More about the failings but also about the success of a program that the VA had already been using for the past 25yrs. and integration problems of this new system with the old and who suffers from the many problems.
And here's the key to their failed ideology and policies:
But Winkenwerder championed the private-sector solution. Like many Bush administration appointees, Winkenwerder was plucked from industry. An MD/MBA, he never served in the military and was a vice president of Blue Cross Blue Shield, New England's largest private health insurer, before arriving at the DOD. Winkenwerder was proud of his corporate pedigree: During his nomination process, he told the Senate that "coming from the private sector, I am…confident in the ability of private health care contractors to [provide]…high quality services." (Winkenwerder did not respond to an interview request.)
Right, and we've been watching how the once World Envied Private Sector, businesses and workers, often knocking heads but moving forward with the best in modern innovations and technologies for an advanced society that this planet has experienced in a long time, has sunk to it's own corruption, greed, arrogance, self indulgence, apathy, false superiority,....................................................................., the list is just to long, but a total lack of common sense, critical thought and extremely bad business practices should be added.
It isn't about pride of innovation nor quality products it's about wealth and the road to easy money garnered off the backs of the working masses who still try and get a pride and self worth out of what they do.
The AHLTA debacle hasn't come cheap. So far the Pentagon has invested an estimated $5 billion of taxpayer money in the project.

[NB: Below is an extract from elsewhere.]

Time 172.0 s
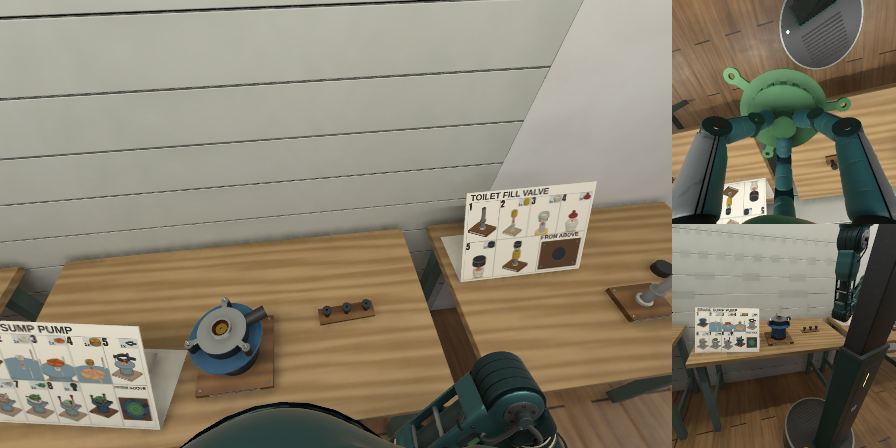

This figure includes the original Integic contract and other corporate handouts such as a $67.7 million follow-up contract for "monitoring" and "management" with Northrop Grumman—which bought out Integic shortly before AHLTA was announced—and another $12.3 million to Northrop and Booz Allen Hamilton for aid in assessing how AHLTA and VistA can share data.

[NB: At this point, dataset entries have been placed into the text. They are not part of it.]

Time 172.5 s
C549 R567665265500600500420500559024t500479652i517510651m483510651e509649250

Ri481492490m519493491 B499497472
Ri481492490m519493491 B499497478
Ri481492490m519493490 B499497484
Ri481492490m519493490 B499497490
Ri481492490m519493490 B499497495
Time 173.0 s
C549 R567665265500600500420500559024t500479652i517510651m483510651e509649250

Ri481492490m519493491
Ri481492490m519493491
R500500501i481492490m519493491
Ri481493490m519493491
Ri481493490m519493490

We're talking about the so called false impression given of a Strong National Security by a group of, so many names and descriptive words come to mind, extremely incompetent fools, who Never seem to give a crap about anyone but those in their circles, even than turning on the ones who get caught in their web of greed and corruption, using that phrase "Strong On National Security and Defense" to only enhance their power and greed on their Use of those they send into Wars of Choice and the long running Destructive Occupations than Short Change Them when they return. These War of Choice only helping to create a Weak National Security so they can use that as their excuse for the continuation of Perpetual Conflict and Criminal Terrorism!
Niko Karvounis has more, with important backlinks, that should be read, But I'll place a couple of more cuts of thought:
But making these systems interoperable will come at enormous taxpayer expense: Casscells says the price tag for convergence will be another $15 billion over the next several years, putting the total cost of AHLTA somewhere in the realm of $20 billion—four times what the government had originally budgeted for the entire AHLTA process. "There's been plenty of blame to go around," Casscells said at a forum on military health care last month. "Nobody's gonna like it."
Privatization, ain't it great, especially when nobody complains, and those that do are marginalized on the extreme!
For his part, Winkenwerder, who boasted that the system "works" and "is improving care" in an October 2007 interview, is still touting the success of AHLTA. His profile at Deloitte Consulting, where he serves as a senior adviser, proudly claims that he oversaw "the world's…most sophisticated electronic health record system."
But that's what this society and it's modern capitalist ideology is all about, not what you know, but who you know, and how to pad your resumes with lies, but if you know the right folks, Who Cares!!!!